The chain rule is a powerful technique used when differentiating composite functions. In our exercise, \(v = \sec(\frac{1}{x})\) involves a composition of functions: \(\sec(z)\) where \(z = \frac{1}{x}\). To tackle this, follow these steps:

• First, differentiate the outer function, \(\sec(z)\), which yields \(\sec(z)\tan(z)\).
• Then, find the derivative of the inner function \(\frac{1}{x}\), resulting in \(-\frac{1}{x^2}\).
• Multiply these two derivatives together to get the derivative of the composite function, \(\sec(z)\tan(z) \cdot (-\frac{1}{x^2})\).

Applying the chain rule in this way allows us to manage the layers of functions within a composite entity.
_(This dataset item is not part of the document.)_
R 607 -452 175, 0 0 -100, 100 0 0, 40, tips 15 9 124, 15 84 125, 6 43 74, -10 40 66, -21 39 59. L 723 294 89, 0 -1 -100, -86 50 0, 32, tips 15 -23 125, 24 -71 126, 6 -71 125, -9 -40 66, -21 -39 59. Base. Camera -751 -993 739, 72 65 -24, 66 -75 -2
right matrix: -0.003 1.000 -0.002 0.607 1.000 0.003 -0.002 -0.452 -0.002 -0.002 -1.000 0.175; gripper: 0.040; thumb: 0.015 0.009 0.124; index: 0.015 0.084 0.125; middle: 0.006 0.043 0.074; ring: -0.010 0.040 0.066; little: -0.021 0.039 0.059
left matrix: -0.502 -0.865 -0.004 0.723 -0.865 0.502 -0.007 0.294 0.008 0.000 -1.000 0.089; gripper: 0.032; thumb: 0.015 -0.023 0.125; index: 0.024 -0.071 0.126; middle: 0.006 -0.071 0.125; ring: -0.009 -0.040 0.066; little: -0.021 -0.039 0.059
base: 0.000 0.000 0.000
It is crucial for handling expressions where a function is nested inside another, as in \(\sec(\frac{1}{x})\).

One of the most straightforward and widely used techniques in differentiation, the power rule, allows us to quickly find derivatives of functions in the form \(x^n\). This rule states:

• The derivative of \(x^n\) is \(nx^{n-1}\).

In this problem, we apply the power rule to \(u = x^5\), giving:

• \(\frac{d}{dx}(x^5) = 5x^4\).

By applying the power rule, we quickly derive the part of the function \(x^5\), facilitating the use of the product rule for the entire expression. This method provides clarity and simplicity in deriving powers of \(x\), allowing us to focus on more complicated parts of the problem with confidence.